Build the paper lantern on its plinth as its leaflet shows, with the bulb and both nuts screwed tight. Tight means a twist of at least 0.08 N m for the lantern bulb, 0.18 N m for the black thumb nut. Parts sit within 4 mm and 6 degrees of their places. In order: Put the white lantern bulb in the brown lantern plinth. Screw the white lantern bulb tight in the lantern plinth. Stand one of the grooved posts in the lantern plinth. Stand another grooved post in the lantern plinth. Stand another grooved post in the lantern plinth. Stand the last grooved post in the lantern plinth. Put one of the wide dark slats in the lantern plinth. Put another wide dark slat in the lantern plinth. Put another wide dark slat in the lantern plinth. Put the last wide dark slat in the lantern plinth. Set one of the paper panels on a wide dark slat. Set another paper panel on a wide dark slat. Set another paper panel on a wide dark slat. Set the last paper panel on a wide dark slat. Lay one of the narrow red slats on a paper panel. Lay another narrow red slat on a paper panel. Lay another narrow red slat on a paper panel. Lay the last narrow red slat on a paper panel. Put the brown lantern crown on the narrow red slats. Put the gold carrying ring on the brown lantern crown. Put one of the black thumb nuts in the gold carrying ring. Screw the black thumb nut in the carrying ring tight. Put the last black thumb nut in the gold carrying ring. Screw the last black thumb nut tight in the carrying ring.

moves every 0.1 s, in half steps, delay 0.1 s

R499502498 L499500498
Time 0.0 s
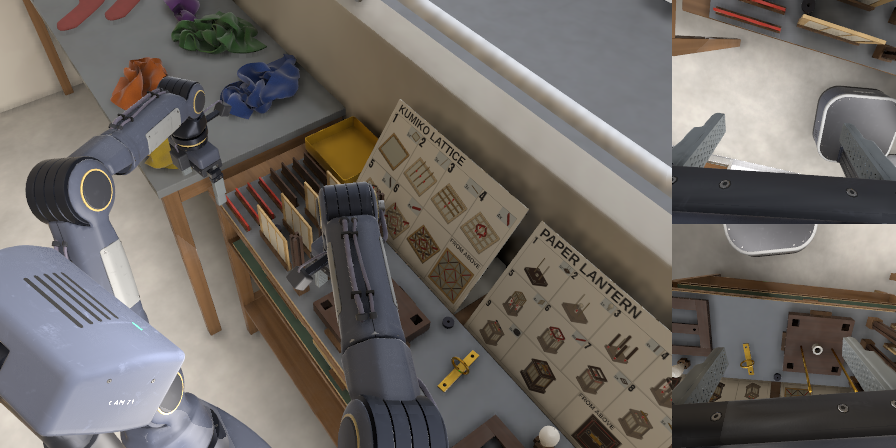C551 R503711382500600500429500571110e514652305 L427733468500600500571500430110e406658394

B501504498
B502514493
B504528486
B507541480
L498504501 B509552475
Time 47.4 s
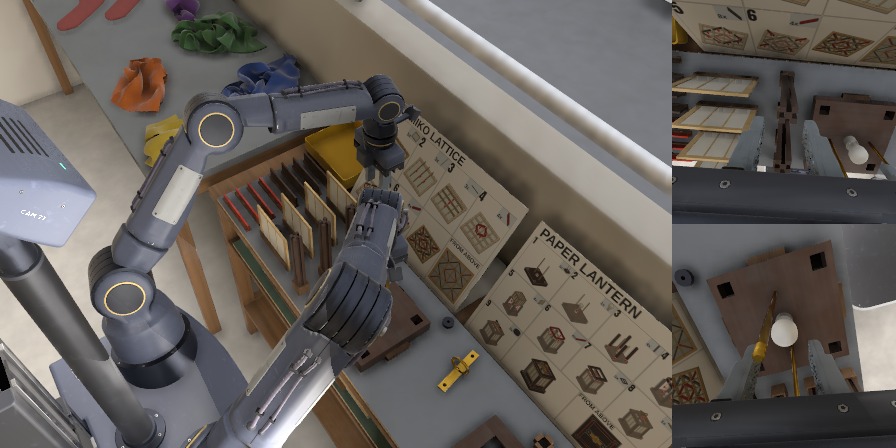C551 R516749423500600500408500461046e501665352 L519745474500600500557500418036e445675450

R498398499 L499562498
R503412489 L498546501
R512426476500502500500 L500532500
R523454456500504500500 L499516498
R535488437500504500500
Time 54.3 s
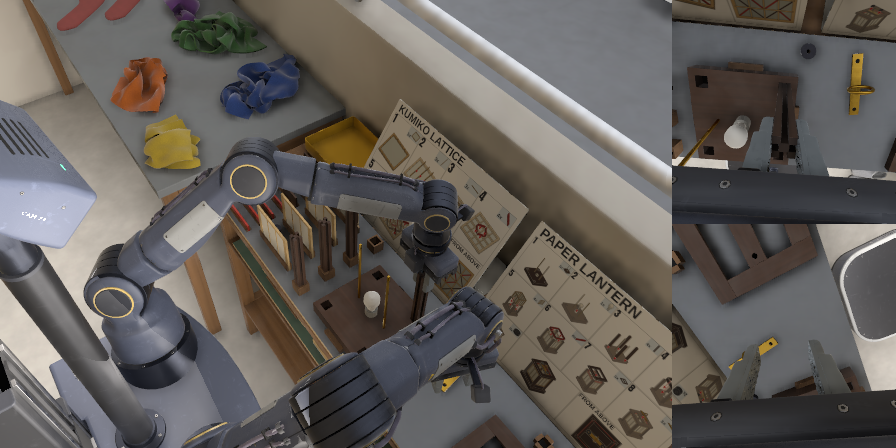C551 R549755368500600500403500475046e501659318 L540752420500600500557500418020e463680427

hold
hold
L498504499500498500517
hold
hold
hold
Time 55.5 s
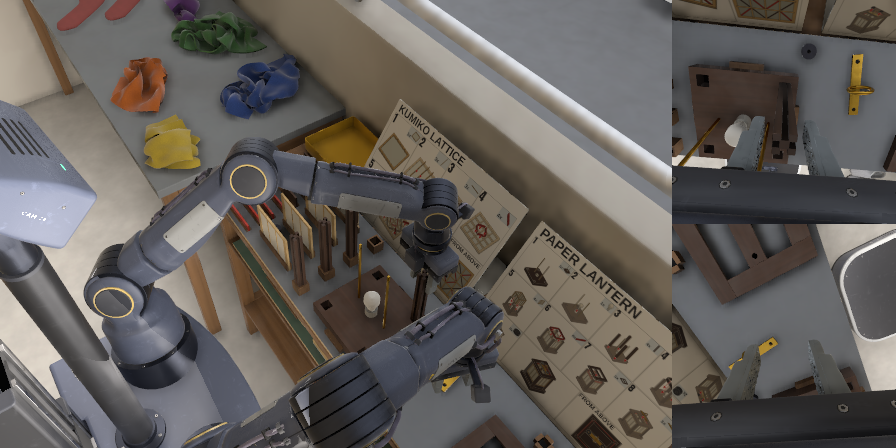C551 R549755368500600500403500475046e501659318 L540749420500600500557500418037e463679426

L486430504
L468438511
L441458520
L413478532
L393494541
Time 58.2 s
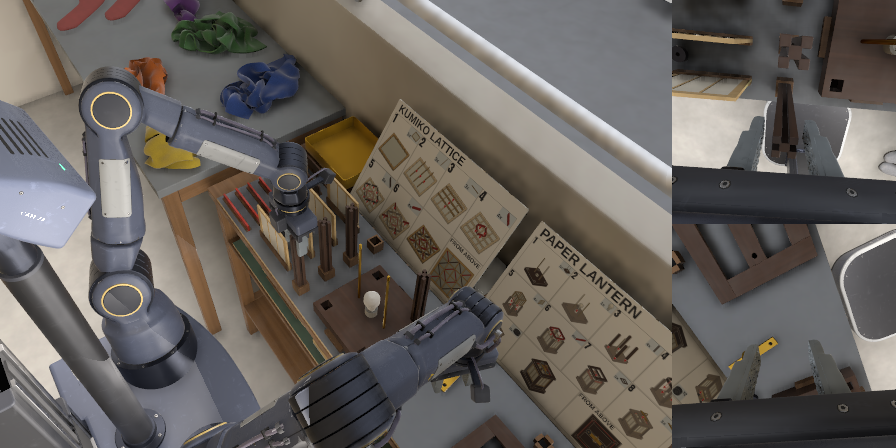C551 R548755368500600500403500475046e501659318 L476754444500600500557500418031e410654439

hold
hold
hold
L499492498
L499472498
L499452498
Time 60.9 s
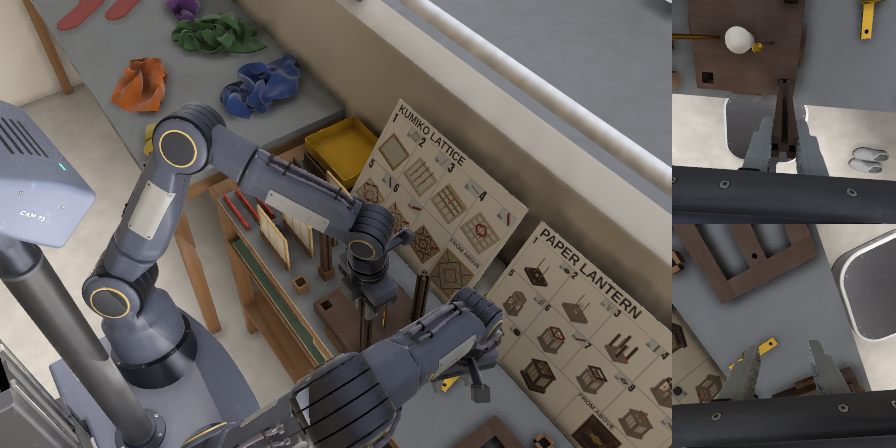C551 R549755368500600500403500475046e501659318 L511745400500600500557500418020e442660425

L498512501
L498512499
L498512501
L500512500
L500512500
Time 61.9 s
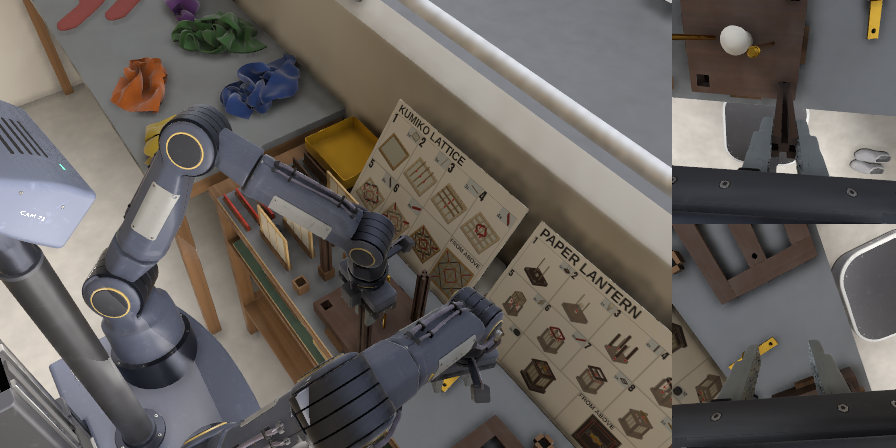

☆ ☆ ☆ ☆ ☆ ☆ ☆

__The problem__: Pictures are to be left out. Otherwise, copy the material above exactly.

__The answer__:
Build the paper lantern on its plinth as its leaflet shows, with the bulb and both nuts screwed tight. Tight means a twist of at least 0.08 N m for the lantern bulb, 0.18 N m for the black thumb nut. Parts sit within 4 mm and 6 degrees of their places. In order: Put the white lantern bulb in the brown lantern plinth. Screw the white lantern bulb tight in the lantern plinth. Stand one of the grooved posts in the lantern plinth. Stand another grooved post in the lantern plinth. Stand another grooved post in the lantern plinth. Stand the last grooved post in the lantern plinth. Put one of the wide dark slats in the lantern plinth. Put another wide dark slat in the lantern plinth. Put another wide dark slat in the lantern plinth. Put the last wide dark slat in the lantern plinth. Set one of the paper panels on a wide dark slat. Set another paper panel on a wide dark slat. Set another paper panel on a wide dark slat. Set the last paper panel on a wide dark slat. Lay one of the narrow red slats on a paper panel. Lay another narrow red slat on a paper panel. Lay another narrow red slat on a paper panel. Lay the last narrow red slat on a paper panel. Put the brown lantern crown on the narrow red slats. Put the gold carrying ring on the brown lantern crown. Put one of the black thumb nuts in the gold carrying ring. Screw the black thumb nut in the carrying ring tight. Put the last black thumb nut in the gold carrying ring. Screw the last black thumb nut tight in the carrying ring.

moves every 0.1 s, in half steps, delay 0.1 s

R499502498 L499500498
Time 0.0 s
C551 R503711382500600500429500571110e514652305 L427733468500600500571500430110e406658394

B501504498
B502514493
B504528486
B507541480
L498504501 B509552475
Time 47.4 s
C551 R516749423500600500408500461046e501665352 L519745474500600500557500418036e445675450

R498398499 L499562498
R503412489 L498546501
R512426476500502500500 L500532500
R523454456500504500500 L499516498
R535488437500504500500
Time 54.3 s
C551 R549755368500600500403500475046e501659318 L540752420500600500557500418020e463680427

hold
hold
L498504499500498500517
hold
hold
hold
Time 55.5 s
C551 R549755368500600500403500475046e501659318 L540749420500600500557500418037e463679426

L486430504
L468438511
L441458520
L413478532
L393494541
Time 58.2 s
C551 R548755368500600500403500475046e501659318 L476754444500600500557500418031e410654439

hold
hold
hold
L499492498
L499472498
L499452498
Time 60.9 s
C551 R549755368500600500403500475046e501659318 L511745400500600500557500418020e442660425

L498512501
L498512499
L498512501
L500512500
L500512500
Time 61.9 s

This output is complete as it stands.